In a rematch against Rashad Evans on August 6, 2011, at UFC 133, in which he replaced an injured Phil Davis on two weeks' notice, Ortiz lost in the second round by TKO via strikes, despite nearly finishing Evans in round one with a guillotine. Despite the loss, this fight earned him a $70,000 Fight of the Night award.

Ortiz faced Antônio Rogério Nogueira on December 10, 2011, at UFC 140. He lost the fight via TKO in the first round. He would state after the fight that he had suffered a neck injury before the fight, but decided to fight anyway in the hope of bringing the fans a victory.

Ortiz then stated he would retire after his next fight, the last of his contract, against Forrest Griffin at UFC 148.

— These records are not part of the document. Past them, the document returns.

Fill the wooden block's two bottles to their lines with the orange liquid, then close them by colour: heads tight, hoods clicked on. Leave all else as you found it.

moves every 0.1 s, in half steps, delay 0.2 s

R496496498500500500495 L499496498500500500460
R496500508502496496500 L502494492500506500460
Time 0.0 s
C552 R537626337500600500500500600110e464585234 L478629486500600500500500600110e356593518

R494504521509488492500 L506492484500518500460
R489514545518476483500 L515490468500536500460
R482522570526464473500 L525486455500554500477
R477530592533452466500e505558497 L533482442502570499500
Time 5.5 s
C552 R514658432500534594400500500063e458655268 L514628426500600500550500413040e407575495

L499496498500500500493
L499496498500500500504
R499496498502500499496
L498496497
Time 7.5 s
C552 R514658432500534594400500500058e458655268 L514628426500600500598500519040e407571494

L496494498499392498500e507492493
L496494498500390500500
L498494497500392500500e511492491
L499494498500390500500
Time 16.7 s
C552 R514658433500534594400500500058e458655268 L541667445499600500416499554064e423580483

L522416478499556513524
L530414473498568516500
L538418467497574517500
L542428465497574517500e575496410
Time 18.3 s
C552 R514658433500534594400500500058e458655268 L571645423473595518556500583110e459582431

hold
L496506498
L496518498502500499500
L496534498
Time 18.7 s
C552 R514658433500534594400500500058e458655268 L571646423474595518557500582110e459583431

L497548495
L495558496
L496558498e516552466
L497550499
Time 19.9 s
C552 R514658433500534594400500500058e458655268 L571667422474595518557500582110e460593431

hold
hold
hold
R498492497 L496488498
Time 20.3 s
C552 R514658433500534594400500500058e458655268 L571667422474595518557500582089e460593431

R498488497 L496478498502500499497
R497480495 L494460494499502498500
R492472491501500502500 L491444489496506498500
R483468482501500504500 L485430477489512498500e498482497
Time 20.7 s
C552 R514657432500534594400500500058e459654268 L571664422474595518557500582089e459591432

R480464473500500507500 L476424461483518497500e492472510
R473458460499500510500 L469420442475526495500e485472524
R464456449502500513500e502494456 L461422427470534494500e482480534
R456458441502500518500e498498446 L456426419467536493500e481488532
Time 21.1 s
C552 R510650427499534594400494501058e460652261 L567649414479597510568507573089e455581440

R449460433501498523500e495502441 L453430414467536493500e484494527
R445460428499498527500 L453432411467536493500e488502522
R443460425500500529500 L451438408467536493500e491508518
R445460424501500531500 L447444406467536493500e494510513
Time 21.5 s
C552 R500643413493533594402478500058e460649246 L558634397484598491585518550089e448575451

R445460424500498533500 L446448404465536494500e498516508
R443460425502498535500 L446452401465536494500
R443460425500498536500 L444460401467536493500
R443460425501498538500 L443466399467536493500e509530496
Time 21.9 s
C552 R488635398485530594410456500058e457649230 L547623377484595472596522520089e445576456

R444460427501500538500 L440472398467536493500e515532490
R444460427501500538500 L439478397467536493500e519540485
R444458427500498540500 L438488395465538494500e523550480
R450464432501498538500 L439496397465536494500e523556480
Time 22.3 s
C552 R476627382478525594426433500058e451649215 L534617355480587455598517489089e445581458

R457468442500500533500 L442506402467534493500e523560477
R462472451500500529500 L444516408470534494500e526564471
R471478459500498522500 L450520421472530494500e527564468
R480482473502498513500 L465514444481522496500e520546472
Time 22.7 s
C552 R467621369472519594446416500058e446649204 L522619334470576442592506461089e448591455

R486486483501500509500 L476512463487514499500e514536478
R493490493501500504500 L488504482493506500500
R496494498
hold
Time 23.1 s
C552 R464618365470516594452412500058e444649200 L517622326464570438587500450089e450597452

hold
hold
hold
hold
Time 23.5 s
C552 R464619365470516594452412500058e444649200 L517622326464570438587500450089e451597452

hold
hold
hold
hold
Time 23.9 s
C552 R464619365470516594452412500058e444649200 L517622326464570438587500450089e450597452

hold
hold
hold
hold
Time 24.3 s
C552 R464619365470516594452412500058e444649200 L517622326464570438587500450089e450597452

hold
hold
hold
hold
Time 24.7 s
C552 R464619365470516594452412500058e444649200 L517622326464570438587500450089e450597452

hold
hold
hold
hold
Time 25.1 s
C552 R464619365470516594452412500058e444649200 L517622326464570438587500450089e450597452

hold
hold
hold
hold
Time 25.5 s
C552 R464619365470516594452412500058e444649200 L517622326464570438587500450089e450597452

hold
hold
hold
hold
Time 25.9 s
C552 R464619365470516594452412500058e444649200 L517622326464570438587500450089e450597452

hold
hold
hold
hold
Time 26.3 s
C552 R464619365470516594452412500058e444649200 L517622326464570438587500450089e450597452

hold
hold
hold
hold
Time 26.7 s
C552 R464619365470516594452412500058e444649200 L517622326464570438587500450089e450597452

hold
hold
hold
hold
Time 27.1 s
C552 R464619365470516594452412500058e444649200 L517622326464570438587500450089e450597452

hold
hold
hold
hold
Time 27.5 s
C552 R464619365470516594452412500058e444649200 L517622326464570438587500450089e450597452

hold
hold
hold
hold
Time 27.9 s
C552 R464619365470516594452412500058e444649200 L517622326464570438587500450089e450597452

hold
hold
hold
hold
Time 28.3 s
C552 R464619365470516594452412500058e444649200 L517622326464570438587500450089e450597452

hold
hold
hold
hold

Ortiz faced Forrest Griffin for a third time on July 7, 2012, at UFC 148. Ortiz was inducted into the UFC Hall of Fame prior to his final bout. He lost in a $75,000 Fight of the Night winning performance (despite landing 2 knockdowns and 2 takedowns to Griffin's zero).

=== Brief retirement ===
Following his loss to Griffin, Ortiz retired from MMA and started up a management company, Primetime 360 Entertainment & Sports Management Inc. The management team would pick up Cristiane "Cyborg" Justino as its first high-profile client. He came out of retirement to fight in Bellator MMA.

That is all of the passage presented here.